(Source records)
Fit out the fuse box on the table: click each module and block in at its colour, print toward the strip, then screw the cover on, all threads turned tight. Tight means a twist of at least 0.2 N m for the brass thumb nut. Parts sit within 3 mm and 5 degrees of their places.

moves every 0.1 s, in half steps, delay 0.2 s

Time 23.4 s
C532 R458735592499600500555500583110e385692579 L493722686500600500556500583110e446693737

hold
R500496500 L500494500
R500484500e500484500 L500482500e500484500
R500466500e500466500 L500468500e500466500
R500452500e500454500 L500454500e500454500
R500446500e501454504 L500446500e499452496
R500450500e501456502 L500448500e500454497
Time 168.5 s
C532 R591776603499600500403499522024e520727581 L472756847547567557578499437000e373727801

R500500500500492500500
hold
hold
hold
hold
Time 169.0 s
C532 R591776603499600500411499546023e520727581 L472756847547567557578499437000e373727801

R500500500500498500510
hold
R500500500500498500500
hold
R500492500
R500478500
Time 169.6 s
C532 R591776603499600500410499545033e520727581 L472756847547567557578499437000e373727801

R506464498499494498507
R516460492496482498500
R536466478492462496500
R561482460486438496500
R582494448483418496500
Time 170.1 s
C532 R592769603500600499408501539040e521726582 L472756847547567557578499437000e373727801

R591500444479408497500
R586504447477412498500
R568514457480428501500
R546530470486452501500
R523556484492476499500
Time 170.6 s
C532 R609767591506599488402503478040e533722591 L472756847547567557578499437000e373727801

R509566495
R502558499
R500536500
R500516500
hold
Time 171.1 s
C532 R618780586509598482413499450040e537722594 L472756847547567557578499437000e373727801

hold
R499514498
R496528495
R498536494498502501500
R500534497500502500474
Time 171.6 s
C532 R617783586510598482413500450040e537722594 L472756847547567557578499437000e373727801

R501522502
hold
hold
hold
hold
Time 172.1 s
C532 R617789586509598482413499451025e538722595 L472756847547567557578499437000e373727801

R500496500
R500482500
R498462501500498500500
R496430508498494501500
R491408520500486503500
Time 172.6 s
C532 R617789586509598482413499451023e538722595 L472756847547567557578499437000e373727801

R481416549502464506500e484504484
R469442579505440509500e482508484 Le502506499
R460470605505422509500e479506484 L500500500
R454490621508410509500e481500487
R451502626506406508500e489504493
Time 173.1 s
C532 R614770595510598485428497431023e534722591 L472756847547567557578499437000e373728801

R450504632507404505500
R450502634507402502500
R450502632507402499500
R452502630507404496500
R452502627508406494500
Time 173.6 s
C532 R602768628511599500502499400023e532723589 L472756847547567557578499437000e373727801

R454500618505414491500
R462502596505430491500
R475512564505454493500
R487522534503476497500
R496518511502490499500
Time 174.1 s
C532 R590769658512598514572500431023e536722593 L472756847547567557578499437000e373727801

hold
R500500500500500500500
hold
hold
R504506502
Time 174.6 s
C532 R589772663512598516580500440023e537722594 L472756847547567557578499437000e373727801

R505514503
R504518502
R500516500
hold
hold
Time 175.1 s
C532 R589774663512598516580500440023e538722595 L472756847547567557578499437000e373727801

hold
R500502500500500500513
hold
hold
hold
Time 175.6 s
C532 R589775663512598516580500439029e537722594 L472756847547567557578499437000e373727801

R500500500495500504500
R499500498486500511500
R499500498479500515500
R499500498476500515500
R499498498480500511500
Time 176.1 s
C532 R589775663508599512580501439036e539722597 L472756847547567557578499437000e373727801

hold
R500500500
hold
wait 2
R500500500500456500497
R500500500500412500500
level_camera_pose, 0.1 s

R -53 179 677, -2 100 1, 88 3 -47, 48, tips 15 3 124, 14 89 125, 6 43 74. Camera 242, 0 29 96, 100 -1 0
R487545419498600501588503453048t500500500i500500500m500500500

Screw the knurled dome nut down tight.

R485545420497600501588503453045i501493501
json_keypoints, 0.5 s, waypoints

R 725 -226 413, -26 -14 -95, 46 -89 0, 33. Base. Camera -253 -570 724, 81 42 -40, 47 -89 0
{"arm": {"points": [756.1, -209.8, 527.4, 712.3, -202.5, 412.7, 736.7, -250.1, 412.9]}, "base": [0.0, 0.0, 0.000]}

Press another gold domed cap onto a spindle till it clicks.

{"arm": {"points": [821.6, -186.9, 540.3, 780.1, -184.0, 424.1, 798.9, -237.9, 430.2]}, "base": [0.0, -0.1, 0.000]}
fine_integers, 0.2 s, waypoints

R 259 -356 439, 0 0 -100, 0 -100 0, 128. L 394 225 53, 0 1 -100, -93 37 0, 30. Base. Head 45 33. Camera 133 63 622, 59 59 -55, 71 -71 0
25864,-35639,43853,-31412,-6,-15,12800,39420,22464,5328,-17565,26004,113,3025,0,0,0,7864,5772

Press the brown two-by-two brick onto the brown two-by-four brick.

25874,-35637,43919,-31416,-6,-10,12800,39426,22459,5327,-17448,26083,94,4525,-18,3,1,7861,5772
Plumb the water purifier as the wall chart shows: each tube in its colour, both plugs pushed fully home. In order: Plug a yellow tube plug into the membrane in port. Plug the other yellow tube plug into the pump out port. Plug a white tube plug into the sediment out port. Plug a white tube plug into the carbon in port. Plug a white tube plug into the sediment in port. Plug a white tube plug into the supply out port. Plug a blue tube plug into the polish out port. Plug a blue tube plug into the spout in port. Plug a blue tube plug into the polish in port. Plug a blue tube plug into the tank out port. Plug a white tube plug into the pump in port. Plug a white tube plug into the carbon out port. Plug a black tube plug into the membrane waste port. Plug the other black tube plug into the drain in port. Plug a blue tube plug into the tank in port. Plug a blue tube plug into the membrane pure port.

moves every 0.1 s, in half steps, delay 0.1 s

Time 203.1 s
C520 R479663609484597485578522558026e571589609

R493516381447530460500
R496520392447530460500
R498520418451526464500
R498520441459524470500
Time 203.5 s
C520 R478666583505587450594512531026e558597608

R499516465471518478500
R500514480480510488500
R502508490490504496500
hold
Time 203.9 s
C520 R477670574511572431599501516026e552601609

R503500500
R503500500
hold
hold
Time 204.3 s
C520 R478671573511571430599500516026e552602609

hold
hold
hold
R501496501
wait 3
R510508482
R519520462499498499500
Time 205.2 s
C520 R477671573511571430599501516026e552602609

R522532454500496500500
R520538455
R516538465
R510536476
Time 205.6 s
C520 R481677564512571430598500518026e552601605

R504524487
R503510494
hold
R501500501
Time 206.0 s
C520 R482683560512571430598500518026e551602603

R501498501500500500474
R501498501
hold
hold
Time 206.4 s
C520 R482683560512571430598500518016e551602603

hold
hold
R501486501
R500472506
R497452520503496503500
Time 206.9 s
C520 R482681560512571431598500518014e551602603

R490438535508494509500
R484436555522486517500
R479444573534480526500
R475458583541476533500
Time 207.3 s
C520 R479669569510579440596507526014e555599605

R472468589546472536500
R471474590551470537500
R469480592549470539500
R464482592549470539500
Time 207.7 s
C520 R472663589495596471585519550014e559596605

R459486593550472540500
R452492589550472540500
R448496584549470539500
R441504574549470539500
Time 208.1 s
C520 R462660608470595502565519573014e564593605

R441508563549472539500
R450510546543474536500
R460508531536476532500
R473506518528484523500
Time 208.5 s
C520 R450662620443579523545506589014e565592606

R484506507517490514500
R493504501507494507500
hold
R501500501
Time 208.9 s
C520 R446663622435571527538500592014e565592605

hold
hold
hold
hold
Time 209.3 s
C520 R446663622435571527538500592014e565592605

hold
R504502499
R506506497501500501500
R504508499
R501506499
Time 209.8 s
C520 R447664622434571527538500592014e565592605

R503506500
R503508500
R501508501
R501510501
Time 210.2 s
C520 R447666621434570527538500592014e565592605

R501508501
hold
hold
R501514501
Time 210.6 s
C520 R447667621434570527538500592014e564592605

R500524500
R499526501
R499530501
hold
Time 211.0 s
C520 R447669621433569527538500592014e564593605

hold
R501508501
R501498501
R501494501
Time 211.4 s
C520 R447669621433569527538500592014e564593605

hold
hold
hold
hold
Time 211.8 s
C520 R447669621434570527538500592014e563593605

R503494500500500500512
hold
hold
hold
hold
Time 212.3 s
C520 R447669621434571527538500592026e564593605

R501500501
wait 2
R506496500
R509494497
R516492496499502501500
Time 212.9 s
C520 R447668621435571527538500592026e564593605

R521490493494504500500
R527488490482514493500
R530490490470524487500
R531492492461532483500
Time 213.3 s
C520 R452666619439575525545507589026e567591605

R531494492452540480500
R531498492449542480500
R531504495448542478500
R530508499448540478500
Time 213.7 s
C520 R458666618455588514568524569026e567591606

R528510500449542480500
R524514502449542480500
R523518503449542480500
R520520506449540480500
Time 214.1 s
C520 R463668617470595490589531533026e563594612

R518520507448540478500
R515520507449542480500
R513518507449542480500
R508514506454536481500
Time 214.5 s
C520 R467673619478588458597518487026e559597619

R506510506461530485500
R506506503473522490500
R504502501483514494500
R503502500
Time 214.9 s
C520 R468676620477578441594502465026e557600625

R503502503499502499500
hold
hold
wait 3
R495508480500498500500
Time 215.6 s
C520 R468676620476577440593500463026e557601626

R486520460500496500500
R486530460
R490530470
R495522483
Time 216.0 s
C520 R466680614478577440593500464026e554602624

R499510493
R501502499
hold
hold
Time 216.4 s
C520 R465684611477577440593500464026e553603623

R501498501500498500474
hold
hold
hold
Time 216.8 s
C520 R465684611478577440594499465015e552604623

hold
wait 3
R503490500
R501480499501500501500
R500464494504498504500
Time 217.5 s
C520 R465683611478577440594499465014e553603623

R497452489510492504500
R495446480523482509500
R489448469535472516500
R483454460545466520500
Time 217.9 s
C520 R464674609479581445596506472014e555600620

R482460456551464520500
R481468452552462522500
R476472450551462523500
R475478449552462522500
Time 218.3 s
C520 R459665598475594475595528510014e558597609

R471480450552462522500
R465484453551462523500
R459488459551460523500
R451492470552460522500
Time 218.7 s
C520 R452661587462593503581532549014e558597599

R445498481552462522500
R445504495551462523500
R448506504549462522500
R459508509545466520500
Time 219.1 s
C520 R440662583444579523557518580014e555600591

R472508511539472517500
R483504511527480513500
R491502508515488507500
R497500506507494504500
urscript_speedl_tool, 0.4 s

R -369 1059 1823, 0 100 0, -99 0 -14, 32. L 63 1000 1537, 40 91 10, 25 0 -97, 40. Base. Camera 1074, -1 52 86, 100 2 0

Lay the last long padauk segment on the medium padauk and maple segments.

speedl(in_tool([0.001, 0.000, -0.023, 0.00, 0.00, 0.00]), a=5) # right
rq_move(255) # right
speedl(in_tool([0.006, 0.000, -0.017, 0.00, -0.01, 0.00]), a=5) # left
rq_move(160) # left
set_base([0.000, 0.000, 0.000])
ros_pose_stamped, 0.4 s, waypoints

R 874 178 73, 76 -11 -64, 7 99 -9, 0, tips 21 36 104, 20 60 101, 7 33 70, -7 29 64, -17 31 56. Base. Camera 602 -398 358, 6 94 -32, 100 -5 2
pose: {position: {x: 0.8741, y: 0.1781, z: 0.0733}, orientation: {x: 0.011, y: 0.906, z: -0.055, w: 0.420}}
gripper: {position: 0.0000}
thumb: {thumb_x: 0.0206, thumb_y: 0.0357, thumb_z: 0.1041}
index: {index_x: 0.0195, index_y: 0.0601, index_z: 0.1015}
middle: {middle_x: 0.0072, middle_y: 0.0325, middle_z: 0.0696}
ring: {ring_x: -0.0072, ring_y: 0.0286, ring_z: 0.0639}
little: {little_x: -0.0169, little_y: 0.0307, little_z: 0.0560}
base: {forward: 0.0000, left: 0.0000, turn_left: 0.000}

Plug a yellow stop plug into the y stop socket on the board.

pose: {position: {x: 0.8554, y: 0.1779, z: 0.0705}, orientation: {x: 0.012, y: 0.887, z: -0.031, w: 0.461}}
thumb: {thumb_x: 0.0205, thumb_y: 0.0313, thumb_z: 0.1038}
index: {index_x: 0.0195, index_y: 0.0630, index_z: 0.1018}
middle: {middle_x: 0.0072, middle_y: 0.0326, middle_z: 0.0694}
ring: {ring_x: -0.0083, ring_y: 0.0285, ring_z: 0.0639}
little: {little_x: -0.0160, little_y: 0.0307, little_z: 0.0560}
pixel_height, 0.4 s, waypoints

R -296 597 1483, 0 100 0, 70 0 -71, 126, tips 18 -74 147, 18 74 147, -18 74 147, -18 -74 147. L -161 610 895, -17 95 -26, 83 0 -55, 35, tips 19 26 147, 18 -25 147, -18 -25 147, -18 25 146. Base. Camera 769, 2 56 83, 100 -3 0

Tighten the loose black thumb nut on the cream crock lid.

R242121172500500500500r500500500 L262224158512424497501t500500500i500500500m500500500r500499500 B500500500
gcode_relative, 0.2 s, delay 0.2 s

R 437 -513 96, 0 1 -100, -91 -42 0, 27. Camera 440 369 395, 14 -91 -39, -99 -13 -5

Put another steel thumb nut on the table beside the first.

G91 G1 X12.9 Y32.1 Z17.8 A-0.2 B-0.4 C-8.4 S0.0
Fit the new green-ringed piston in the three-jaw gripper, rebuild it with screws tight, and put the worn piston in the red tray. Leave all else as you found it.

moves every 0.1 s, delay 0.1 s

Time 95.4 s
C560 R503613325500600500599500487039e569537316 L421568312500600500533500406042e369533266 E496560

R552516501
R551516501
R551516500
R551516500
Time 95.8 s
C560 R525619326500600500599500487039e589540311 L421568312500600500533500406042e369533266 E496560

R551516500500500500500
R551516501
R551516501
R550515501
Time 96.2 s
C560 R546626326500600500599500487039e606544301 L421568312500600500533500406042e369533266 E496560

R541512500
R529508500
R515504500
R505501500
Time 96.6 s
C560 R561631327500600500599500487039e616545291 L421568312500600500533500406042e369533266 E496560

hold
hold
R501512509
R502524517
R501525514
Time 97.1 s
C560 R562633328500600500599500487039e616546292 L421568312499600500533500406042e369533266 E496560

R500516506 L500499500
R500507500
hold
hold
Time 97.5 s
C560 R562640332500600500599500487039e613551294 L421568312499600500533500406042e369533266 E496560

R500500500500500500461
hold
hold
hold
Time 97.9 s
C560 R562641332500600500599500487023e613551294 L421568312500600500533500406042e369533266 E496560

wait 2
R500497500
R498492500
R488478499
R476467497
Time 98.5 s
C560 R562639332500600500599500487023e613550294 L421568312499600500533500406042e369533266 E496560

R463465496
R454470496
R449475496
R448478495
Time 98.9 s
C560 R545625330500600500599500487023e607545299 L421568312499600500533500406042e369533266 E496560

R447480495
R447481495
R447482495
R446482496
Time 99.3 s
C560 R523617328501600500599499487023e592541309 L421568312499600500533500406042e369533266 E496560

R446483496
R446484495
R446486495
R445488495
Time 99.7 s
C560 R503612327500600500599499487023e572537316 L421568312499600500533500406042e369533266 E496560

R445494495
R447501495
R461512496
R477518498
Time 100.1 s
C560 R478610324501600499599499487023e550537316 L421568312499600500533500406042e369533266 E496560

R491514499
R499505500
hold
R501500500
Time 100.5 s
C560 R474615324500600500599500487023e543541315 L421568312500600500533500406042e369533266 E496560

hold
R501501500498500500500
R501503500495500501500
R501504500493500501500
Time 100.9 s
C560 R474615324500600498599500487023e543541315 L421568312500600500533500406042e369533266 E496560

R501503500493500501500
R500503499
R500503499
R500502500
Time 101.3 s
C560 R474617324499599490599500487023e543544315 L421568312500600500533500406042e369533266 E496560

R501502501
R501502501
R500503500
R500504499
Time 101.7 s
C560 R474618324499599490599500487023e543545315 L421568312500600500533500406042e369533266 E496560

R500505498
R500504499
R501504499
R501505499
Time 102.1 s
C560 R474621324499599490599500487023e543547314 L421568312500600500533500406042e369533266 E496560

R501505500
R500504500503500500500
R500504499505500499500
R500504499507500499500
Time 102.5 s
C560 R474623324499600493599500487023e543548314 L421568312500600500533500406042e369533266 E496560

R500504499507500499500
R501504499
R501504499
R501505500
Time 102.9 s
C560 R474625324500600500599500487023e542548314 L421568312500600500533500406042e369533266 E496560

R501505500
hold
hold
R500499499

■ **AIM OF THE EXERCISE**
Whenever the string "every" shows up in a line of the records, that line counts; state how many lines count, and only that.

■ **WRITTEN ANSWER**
3